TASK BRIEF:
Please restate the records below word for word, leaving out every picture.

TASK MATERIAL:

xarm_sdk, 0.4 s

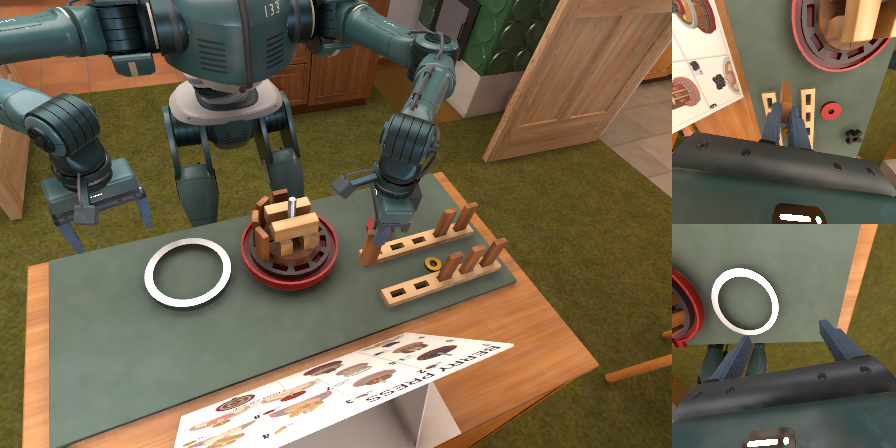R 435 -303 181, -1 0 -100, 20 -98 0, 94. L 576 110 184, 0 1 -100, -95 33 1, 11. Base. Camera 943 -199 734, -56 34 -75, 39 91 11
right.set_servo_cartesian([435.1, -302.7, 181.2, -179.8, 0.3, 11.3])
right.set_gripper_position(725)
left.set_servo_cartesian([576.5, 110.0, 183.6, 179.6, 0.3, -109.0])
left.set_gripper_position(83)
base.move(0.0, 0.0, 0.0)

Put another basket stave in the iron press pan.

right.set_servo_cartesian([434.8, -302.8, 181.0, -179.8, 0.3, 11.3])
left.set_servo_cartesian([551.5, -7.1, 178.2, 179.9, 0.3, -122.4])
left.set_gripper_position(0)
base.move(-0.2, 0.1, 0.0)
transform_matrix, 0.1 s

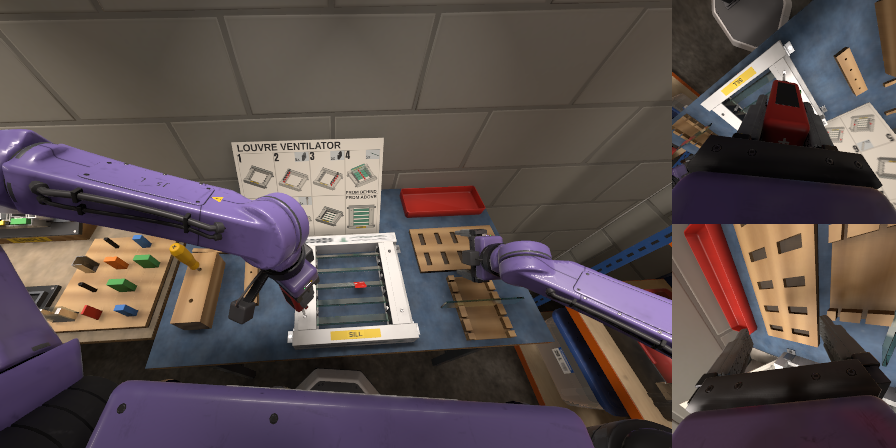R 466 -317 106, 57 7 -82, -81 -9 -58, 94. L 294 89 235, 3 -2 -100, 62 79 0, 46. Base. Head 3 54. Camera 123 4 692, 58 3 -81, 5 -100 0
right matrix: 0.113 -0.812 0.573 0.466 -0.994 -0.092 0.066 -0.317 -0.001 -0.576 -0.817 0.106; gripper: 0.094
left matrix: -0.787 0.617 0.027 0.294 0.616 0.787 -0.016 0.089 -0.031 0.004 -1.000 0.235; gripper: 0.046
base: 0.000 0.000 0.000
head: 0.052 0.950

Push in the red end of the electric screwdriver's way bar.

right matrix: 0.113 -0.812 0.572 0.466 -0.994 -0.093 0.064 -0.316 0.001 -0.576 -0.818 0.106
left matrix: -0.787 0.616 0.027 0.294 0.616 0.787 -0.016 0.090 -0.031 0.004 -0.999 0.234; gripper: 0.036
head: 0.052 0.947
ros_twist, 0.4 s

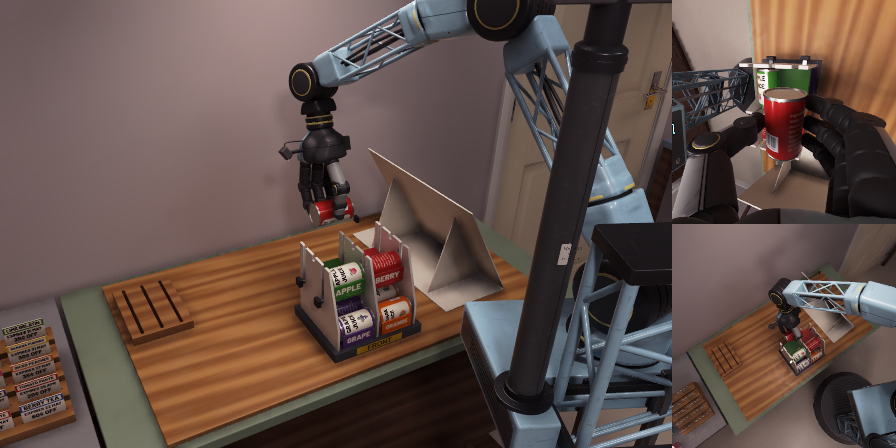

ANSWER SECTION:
xarm_sdk, 0.4 s

R 435 -303 181, -1 0 -100, 20 -98 0, 94. L 576 110 184, 0 1 -100, -95 33 1, 11. Base. Camera 943 -199 734, -56 34 -75, 39 91 11
right.set_servo_cartesian([435.1, -302.7, 181.2, -179.8, 0.3, 11.3])
right.set_gripper_position(725)
left.set_servo_cartesian([576.5, 110.0, 183.6, 179.6, 0.3, -109.0])
left.set_gripper_position(83)
base.move(0.0, 0.0, 0.0)

Put another basket stave in the iron press pan.

right.set_servo_cartesian([434.8, -302.8, 181.0, -179.8, 0.3, 11.3])
left.set_servo_cartesian([551.5, -7.1, 178.2, 179.9, 0.3, -122.4])
left.set_gripper_position(0)
base.move(-0.2, 0.1, 0.0)
transform_matrix, 0.1 s

R 466 -317 106, 57 7 -82, -81 -9 -58, 94. L 294 89 235, 3 -2 -100, 62 79 0, 46. Base. Head 3 54. Camera 123 4 692, 58 3 -81, 5 -100 0
right matrix: 0.113 -0.812 0.573 0.466 -0.994 -0.092 0.066 -0.317 -0.001 -0.576 -0.817 0.106; gripper: 0.094
left matrix: -0.787 0.617 0.027 0.294 0.616 0.787 -0.016 0.089 -0.031 0.004 -1.000 0.235; gripper: 0.046
base: 0.000 0.000 0.000
head: 0.052 0.950

Push in the red end of the electric screwdriver's way bar.

right matrix: 0.113 -0.812 0.572 0.466 -0.994 -0.093 0.064 -0.316 0.001 -0.576 -0.818 0.106
left matrix: -0.787 0.616 0.027 0.294 0.616 0.787 -0.016 0.090 -0.031 0.004 -0.999 0.234; gripper: 0.036
head: 0.052 0.947
ros_twist, 0.4 s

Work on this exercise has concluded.